Colorado State University student Stefan Sortland had a rough Halloween. According to police and news reports, the eighteen-year-old took some ecstasy and cocaine and then headed off to a party and a concert. But he was kicked out of the show's venue and sometime later stole an unoccupied ambulance on campus -- the paramedics were apparently treating a student having a seizure -- and took it for a joyride, all the way to Loveland. That's where police found the vehicle in the middle of Highway 34, completely wrecked. Sortland was standing nearby, wearing an EMT vest and holding a box of crackers. The cops shot him with a stun gun when he wouldn't obey their commands. And the fireworks didn't end there: Down at the station, Sortland kicked the walls and masturbated before telling the police that his friends and roommates were all dead. They weren't. Sortland is facing a mental-competency hearing in court.

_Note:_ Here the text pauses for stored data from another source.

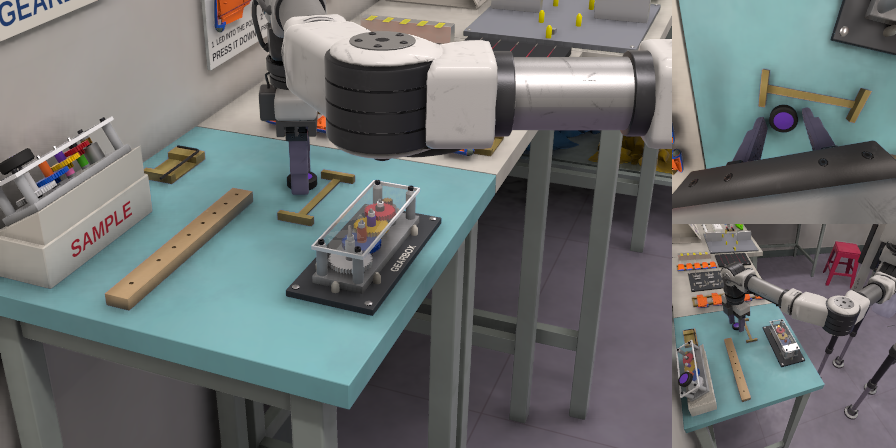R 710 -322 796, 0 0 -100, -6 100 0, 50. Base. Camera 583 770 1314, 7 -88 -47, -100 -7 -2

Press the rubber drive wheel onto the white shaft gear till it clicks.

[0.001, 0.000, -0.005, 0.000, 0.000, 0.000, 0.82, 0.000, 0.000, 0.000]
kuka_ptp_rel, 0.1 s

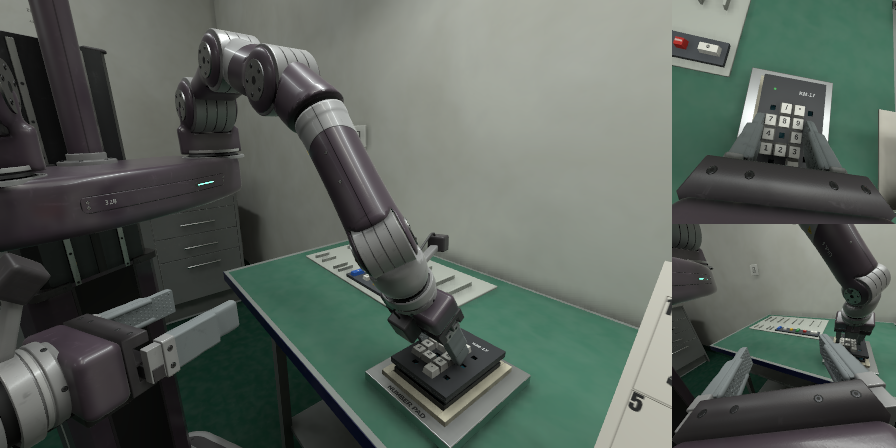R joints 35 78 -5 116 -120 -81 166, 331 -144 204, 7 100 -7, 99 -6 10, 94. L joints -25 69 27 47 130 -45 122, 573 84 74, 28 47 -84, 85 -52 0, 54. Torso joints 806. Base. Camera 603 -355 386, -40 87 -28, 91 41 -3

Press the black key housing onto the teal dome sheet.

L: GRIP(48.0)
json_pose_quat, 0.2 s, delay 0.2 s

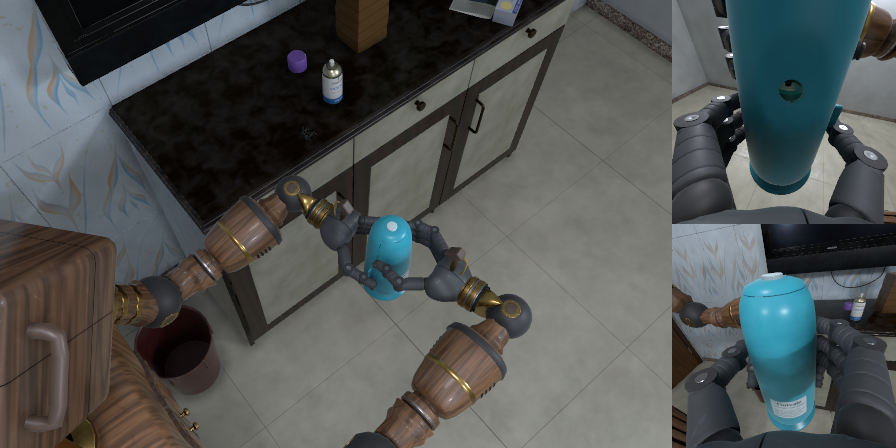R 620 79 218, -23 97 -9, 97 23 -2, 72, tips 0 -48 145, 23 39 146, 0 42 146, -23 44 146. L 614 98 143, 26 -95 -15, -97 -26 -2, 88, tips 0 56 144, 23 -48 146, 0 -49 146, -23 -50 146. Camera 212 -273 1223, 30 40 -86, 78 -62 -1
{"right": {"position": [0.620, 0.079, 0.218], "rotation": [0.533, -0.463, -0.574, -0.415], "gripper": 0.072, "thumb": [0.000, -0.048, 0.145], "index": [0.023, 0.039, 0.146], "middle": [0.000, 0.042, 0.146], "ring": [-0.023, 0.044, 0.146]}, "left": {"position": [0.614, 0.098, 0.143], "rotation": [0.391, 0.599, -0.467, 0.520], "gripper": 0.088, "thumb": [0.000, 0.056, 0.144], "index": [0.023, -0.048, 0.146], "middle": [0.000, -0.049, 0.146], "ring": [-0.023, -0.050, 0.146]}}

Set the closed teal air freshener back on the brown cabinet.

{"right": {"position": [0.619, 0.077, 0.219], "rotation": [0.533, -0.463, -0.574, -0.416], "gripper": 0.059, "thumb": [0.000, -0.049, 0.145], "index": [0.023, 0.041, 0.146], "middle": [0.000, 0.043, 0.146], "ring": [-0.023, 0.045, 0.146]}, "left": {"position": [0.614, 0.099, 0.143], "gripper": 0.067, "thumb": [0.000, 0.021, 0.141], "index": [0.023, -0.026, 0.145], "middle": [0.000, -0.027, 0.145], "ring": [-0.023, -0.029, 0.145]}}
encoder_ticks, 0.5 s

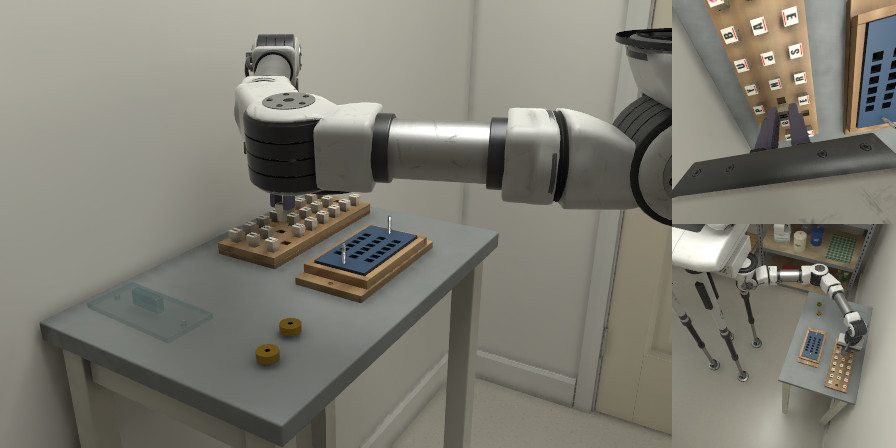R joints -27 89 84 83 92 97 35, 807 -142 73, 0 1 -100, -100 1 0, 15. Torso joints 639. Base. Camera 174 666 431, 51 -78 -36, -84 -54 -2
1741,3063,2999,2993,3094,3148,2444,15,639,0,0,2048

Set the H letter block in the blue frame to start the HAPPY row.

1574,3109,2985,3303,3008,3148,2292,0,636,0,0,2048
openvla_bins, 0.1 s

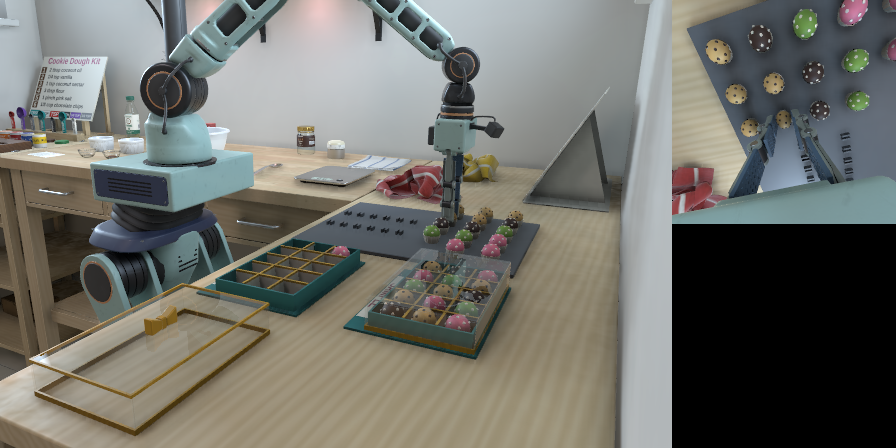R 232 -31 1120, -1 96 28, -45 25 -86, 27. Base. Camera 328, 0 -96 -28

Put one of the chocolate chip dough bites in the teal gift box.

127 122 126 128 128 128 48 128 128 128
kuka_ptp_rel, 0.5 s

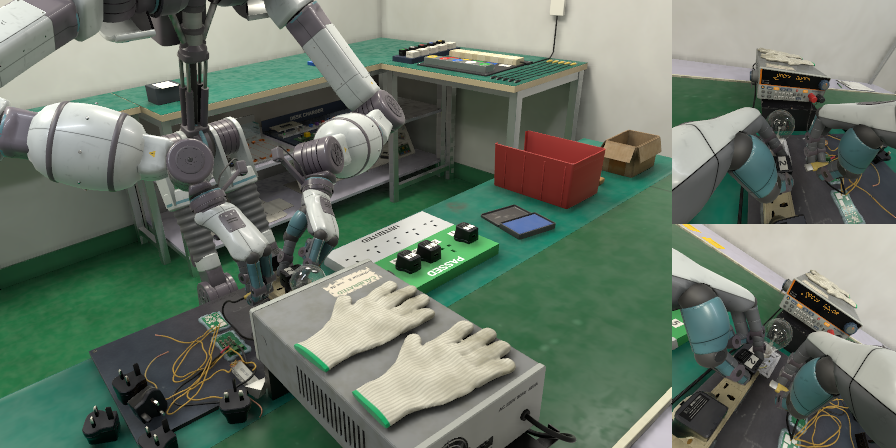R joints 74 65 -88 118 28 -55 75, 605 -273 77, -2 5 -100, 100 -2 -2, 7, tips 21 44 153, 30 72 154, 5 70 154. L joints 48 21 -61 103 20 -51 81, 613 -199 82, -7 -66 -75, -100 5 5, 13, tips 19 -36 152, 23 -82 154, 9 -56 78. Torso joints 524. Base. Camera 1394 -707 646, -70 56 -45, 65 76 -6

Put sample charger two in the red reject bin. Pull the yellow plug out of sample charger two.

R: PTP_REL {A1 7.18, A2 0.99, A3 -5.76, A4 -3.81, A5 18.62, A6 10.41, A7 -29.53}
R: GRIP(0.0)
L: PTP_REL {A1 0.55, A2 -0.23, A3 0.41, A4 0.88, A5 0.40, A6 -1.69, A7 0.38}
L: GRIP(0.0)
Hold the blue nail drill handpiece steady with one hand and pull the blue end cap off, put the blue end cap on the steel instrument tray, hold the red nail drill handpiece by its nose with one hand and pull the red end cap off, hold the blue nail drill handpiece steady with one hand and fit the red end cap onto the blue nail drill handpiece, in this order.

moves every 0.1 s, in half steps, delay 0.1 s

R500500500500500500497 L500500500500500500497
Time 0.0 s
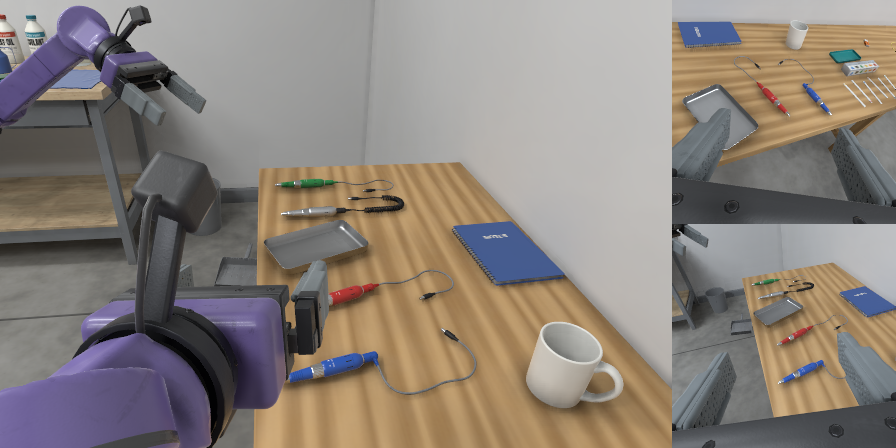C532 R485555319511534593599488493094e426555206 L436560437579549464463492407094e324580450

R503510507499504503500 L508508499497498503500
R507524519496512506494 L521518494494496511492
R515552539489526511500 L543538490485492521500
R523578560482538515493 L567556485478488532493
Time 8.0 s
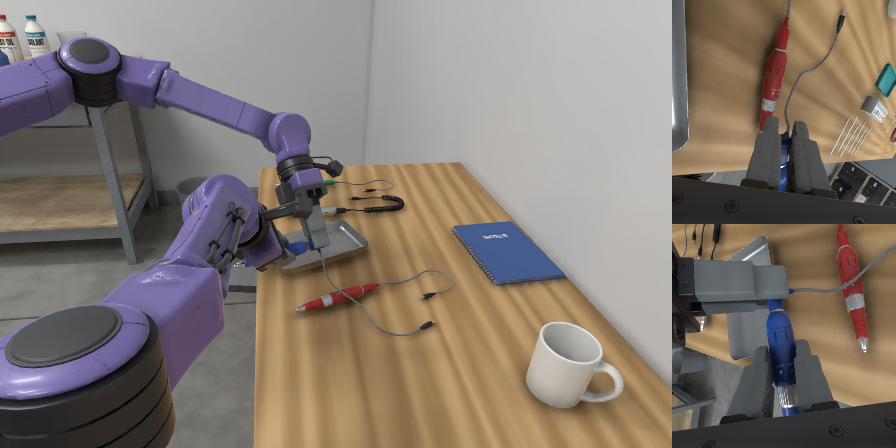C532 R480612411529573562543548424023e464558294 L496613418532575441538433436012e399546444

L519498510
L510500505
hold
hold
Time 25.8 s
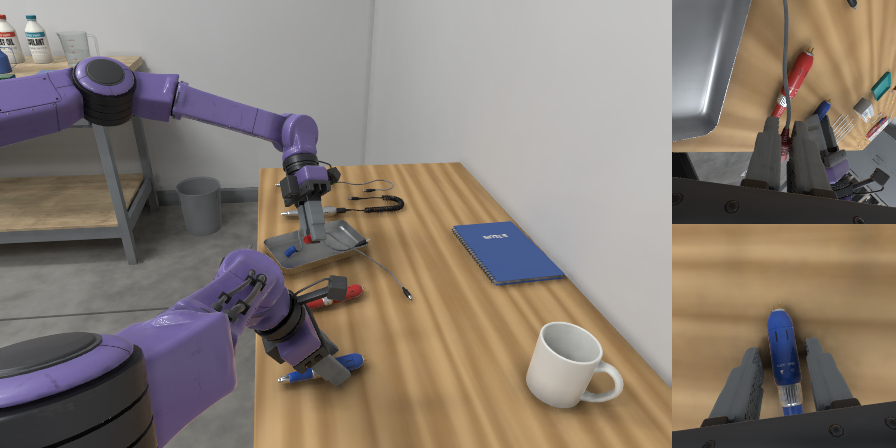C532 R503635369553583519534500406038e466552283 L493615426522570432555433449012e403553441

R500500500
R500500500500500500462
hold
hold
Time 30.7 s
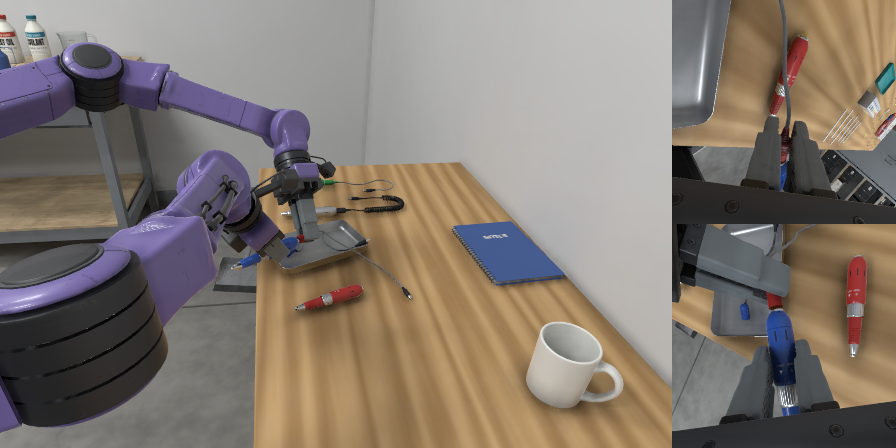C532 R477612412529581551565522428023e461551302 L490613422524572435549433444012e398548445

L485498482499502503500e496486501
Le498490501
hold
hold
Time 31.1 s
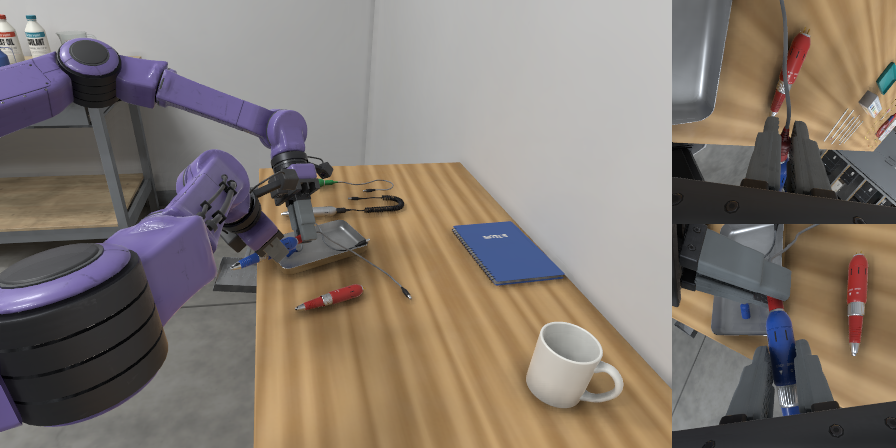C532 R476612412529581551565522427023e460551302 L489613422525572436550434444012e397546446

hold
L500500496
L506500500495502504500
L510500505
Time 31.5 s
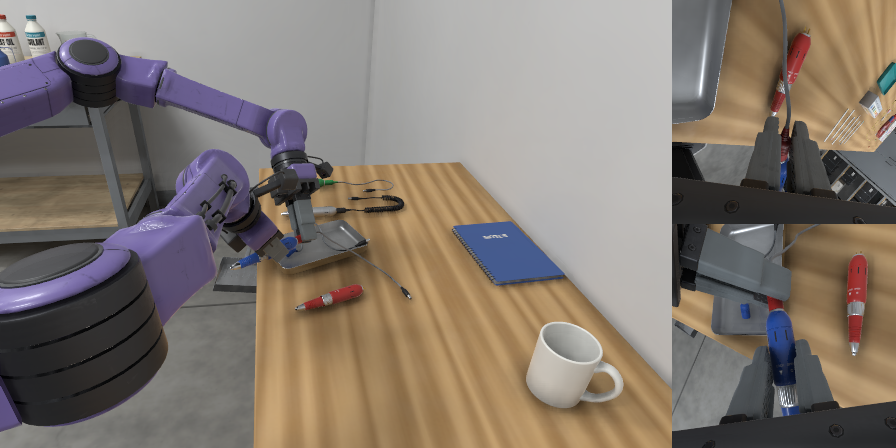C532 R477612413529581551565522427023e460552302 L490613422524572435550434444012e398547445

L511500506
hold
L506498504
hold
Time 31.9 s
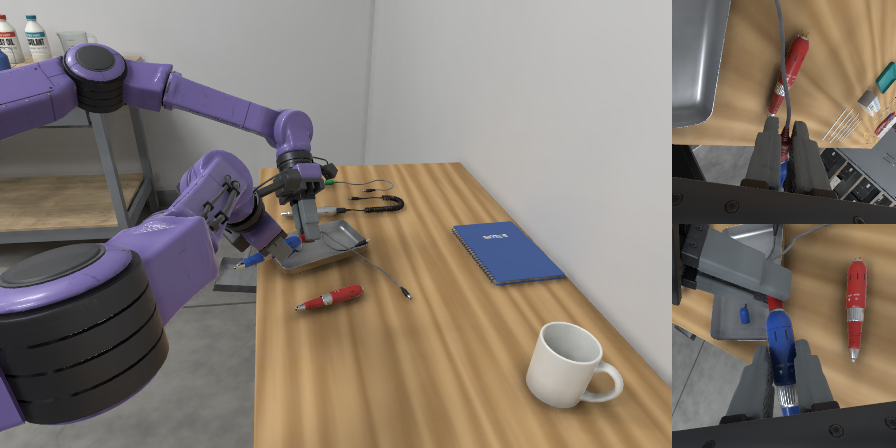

A man who was busted in October for spray-painting houses and dumpsters in Capitol Hill inspired a new feature on the Denver Police Department's Facebook page. The initial post read: "This is the first edition of 'What in the Wednesday' -- where we share some of the weirdest things our officers encounter while on the streets.... Friday, Denver Police -- District 6 officers responded to the 1100 block of N. Clarkson Street, on a report of a party in a 'Tony the Tiger' costume spray painting the victim's home. Before that, the suspect was also seen spray painting the pillars in from the victim's home and the sidewalk in the 1000 block of N. Clarkson Street. When officers arrived on scene, they found the suspect still in costume spray-painting a city dumpster. The suspect, 29 year-old Timothy Heckler, was arrested, and officers also recovered several cans of spray paint on him."We're sure that cops have a sense of humor when they're off duty. But when they're on the job, they can be twitchy. So when a Grand Junction man idiotically pointed a banana at a pair of Mesa County sheriff's deputies in November, things didn't go well. According to news and police reports, the hilarity began when a deputy saw Nathen Channing "reach into the left side of his coat with his right hand and pull out a yellow object, pointing it in the air, then in my direction.... He drew the object in the same manner someone would draw a standard handgun from a concealed holster." When the deputy called for backup, Channing pointed the banana at the second deputy, who was about to pull out his gun when Channing yelled, "It's a banana!" Indeed. Charges of felony menacing were eventually reduced to a misdemeanor charge of obstructing a peace officer by Mesa County District Attorney Pete Hautzinger, who was blunt when he spoke with local news: "I decided while Mr. Channing's conduct was felony stupid, it didn't really deserve a felony charge, so we have filed one count of a misdemeanor obstructing a police officer. I think that's what fits best with his incredibly dumb conduct."